O elo solidário

A história de Mamoudou Gassama, o malinês que salvou uma criança de quatro anos pendurada na sacada de um apartamento em Paris e se tornou herói conhecido como “o Homem Aranha africano,” foi manchete de jornais em todo o mundo e rendeu incontáveis artigos e matérias – inclusive este que lhe envio agora Claro, seu ato provocou fartas considerações e ressoa com sete badaladas no peito de cada um de nós.

Como bem indagou a jornalista Ruth de Aquino, em artigo n’O Globo, de 02/06/2018: “Bastaram 35 segundos. Pouco mais de meio minuto. O que se faz nessa fração da vida para mudar todo o seu rumo?” Decide-se! Decisão rápida e determinada, tomada com base em valores profundos, aqueles que guiam nossas ações imediatas, foi fundamental para o sucesso da sua empreitada. Aí mora a primeira lição. 

Os valores da decisão foram claros, como revelou o próprio Gassama: “Na África temos uma outra maneira de fazer as coisas… Nós, quando vemos alguém em perigo sempre ajudamos”. Valores consistentes, ancorados em princípios éticos, impulsionam ações decididas e decisivas.

Sim, podemos afirmar que o Universo conspirou, como dizem: a
pessoa certa, com as habilidades certas, na hora certa, no local exato. Mas há um detalhe pungente de Gassama quando declara: “Não somos como os europeus, que numa situação dessas dizem: “não é o meu trabalho, mas dos bombeiros”. Essa fala ecoa agora densamente pelas ruas das cidades, pelos corredores das Organizações, pelas ondas dos tweets e posts virtuais.

É óbvio que a delimitação clara de papéis é fundamental. Mas, concordo com Gassama. Na nossa prática ocidental, colocamos uma redoma a nossa volta, definimos funções e papéis como se fossem regras irrevogáveis, e passivamente justificamos a manutenção da nossa zona de conforto. Infelizmente, parece que estamos cada vez mais anestesiados diante do que acontece “embaixo do nosso nariz”.

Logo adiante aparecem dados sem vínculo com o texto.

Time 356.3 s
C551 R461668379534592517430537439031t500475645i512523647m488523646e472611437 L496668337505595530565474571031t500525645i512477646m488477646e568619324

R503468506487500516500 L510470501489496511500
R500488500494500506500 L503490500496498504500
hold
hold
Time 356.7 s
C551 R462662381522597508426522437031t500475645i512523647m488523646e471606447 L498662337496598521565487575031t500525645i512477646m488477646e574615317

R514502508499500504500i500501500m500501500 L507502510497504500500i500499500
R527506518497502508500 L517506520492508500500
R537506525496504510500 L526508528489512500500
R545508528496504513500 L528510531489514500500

A afirmação do herói de Mali reverbera a nossa desídia para com o outro em situações cotidianas, até no trabalho. Não queremos saber quem esse outro realmente é, pois ficaria mais difícil ser indiferente. O time, a parceria, alardeados aos quatro ventos hoje em dia, vêm como procedimentos escritos, que na hora H, são colocados na gaveta em prol do “meu” do prazo, do “meu” conforto, do medo, da hierarquia, do “meu” resultado, do mercado, etc.

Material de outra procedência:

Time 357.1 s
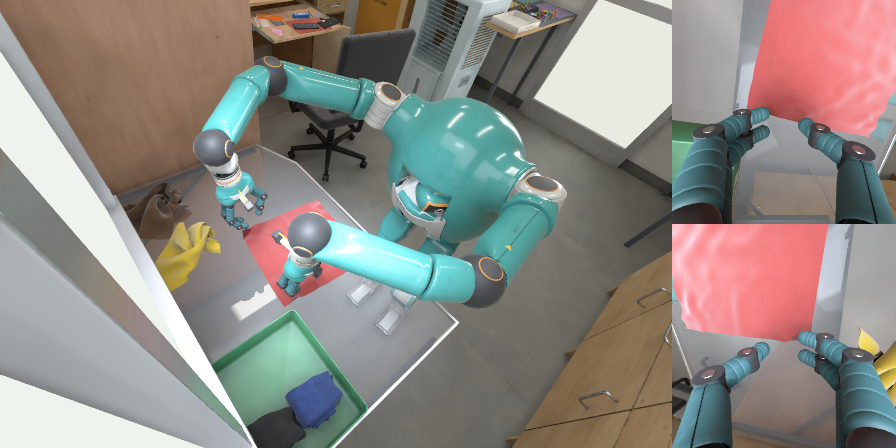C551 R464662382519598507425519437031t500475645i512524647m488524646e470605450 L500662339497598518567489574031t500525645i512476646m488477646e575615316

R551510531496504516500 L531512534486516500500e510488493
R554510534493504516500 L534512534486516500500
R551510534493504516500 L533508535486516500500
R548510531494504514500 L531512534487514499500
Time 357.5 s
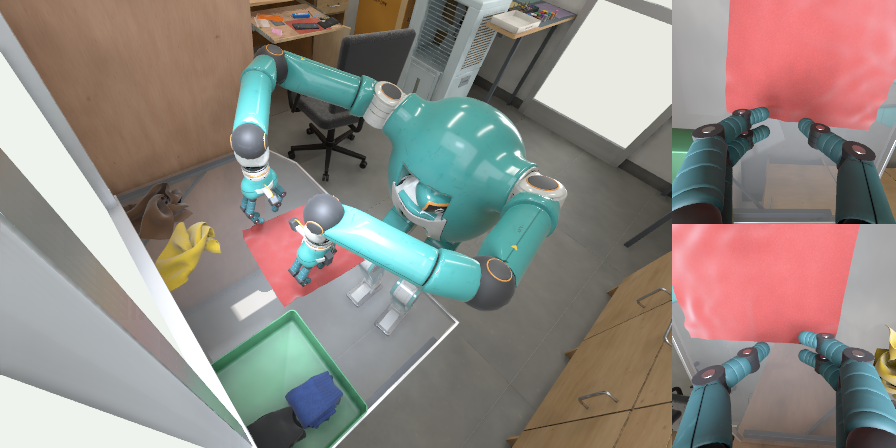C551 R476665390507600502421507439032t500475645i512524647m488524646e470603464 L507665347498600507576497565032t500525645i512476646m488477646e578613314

A palavra solidariedade tem origem no latim solidus, da geometria que se refere aos corpos de três dimensões. A expressão in solidum, em latim, significa por inteiro. No francês judicial do século XV, solidário referia-se a uma situação na qual cada um responderia por todos. No século XVIII, a palavra “solidário” foi usada pela primeira vez com a acepção atual de “aderido a uma causa”.
Ser solidário é um valor que está esgarçado em nosso tecido social e organizacional. O exercício de ser solidário implica em se incluir e incluir o outro no contexto, realizando trocas que importam e interessam mutuamente.

O ato de Mamoudou Gassama, guardadas as proporções de perigo e morte daquela circunstância, me despertou algumas reflexões. Vem agora a segunda lição: a solidariedade é valorizada, aplaudida, mas pouco praticada; a decisão rápida e a ação determinada são impulsionadas por desejos intensos e valores consistentes, mas estamos cada vez mais apáticos.

Sabemos da importância de termos propósitos comuns, de promover a convergência de causas individuais e coletivas, de ajudar o outro, aprender com o outro, ensinar o outro, criar com o outro… Então, me pergunto, onde foi que perdemos o elo solidário? Onde enfiamos os valores que constroem relações sólidas e impulsionam ações decisivas? Aqueles 35 segundos que transformaram Gassama em herói planetário, nos trouxe lições e reflexões que precisamos aplicar (ou não) no nosso dia a dia.